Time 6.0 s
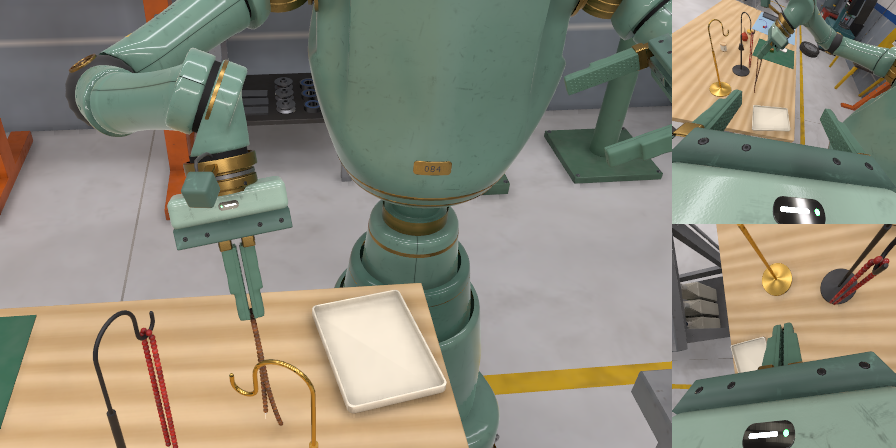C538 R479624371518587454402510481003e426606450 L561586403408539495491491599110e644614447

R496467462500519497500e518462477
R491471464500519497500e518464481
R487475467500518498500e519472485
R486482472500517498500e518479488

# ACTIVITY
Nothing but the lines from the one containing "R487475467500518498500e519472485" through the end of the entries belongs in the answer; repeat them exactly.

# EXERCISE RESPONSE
R487475467500518498500e519472485
R486482472500517498500e518479488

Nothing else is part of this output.